Alice nearly dropped her book. Vadim Petrovich was Roma’s boss, a man on whom his bonus and career depended.
“Have you lost your mind?” she whispered. “There’s nothing in the fridge but light and the smell of hope. What exactly are you going to feed them?”
“Well, darling, this is your chance to redeem yourself.” Roma casually tossed a five-hundred-ruble bill onto the table. “I, as it happens, bought a bottle of wine. And you figure out the appetizers. Some salads, a hot dish, whatever it is you do. Show some class. Don’t embarrass me in front of my boss. You’ve got twenty-four hours.”
“Five hundred rubles?” Alice looked at the bill as though it were an insect. “Roma, that will buy bread, eggs, and a jar of mayonnaise. Do you want to feed your boss egg-and-mayo sandwiches?”
Roma rolled his eyes and adjusted his hair in the hallway mirror.
“Oh, stop playing poor. I know you have reserves in the freezer. Chicken, meat, something. A woman should know how to make a scandal, a hat, and a salad out of nothing. Use your imagination! You’re a clever girl when you want to be.”
He winked at her and went off to take a shower, whistling.
“Use my imagination?” Alice whispered into the empty room. “You’ll get imagination, Roma. You’ll get such a salad that you’ll be digesting it for the rest of your life.”
Saturday. Evening. The apartment gleamed with cleanliness—Alice had done that on principle. The table was covered with a white tablecloth. The best dinner set was laid out. Crystal glasses sparkled.
Roma was nervous. He kept pacing from the window to the door, adjusting his tie.
“Where’s the food? Where are the smells? Why doesn’t the kitchen smell like something delicious?” he hissed.
“It’s all in the oven, darling. A surprise. Served hot,” Alice smiled mysteriously. She was wearing an evening dress, beautiful and calm as a boa constrictor before dinner.

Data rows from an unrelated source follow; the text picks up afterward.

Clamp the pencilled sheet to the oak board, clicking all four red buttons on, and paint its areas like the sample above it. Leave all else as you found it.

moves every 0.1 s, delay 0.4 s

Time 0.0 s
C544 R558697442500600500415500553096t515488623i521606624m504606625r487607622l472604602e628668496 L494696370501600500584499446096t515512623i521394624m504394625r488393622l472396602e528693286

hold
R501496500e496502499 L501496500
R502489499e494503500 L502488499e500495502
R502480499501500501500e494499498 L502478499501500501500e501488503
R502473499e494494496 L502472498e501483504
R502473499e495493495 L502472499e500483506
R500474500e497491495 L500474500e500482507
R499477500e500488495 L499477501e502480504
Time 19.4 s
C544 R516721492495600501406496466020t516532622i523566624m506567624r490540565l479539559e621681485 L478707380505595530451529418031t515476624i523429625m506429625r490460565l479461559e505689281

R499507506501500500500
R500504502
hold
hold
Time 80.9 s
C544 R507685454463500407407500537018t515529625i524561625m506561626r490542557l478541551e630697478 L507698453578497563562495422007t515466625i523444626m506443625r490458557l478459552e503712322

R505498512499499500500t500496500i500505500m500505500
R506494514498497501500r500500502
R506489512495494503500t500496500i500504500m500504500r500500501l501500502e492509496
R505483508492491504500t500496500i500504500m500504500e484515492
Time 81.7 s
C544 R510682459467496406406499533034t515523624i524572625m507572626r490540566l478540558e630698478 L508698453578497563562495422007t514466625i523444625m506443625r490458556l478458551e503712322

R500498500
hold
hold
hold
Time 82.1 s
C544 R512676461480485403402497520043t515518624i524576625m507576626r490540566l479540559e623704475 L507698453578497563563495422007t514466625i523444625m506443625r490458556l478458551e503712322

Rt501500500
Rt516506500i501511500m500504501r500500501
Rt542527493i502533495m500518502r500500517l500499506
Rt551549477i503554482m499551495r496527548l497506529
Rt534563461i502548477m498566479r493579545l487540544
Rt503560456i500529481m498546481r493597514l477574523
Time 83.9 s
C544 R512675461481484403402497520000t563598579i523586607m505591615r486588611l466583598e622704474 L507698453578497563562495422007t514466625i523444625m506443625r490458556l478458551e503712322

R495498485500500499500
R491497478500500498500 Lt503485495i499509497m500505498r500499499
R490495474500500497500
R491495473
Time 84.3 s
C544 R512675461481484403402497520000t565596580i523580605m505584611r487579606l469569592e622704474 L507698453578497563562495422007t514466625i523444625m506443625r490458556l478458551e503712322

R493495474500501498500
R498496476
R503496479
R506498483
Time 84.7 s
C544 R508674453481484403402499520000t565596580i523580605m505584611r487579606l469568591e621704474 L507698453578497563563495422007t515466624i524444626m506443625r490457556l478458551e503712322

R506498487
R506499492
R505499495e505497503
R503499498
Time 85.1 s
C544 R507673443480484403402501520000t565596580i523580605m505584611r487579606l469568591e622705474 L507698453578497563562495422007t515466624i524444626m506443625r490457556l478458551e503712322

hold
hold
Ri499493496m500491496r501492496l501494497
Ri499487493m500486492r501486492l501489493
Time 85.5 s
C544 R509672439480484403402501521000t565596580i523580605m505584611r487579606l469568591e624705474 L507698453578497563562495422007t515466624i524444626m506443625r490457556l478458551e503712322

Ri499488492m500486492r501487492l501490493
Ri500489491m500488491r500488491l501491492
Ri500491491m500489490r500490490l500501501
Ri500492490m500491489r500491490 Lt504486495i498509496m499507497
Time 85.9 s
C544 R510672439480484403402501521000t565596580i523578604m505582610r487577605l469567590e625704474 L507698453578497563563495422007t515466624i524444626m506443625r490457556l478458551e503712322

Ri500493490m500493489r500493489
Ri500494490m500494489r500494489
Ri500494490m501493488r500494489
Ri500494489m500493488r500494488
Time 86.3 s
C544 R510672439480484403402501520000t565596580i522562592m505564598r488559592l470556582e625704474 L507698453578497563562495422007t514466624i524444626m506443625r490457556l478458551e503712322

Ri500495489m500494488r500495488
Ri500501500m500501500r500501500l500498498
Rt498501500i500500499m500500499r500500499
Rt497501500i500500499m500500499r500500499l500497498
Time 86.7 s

The doorbell rang. Vadim Petrovich turned out to be a heavyset man with a flushed face; his wife was a petite lady with tightly pursed lips.
“Come in, come in!” Roma gushed with politeness. “Tonight it’s just a modest homemade dinner, but Alice… my wife… she’s a magician. She could make porridge from an axe!”
The guests sat down. Roma poured the wine—cheap, discounted wine that made Vadim Petrovich grimace almost imperceptibly.
“Well then, hostess, don’t keep us waiting!” Roma said loudly, trying to hide the tremor in his voice. “Bring us the masterpiece!”
Alice gave a solemn nod and went into the kitchen. A minute later she returned carrying a huge silver platter covered with a gleaming lid. She set it down in the center of the table.
Everyone froze. The air smelled of intrigue.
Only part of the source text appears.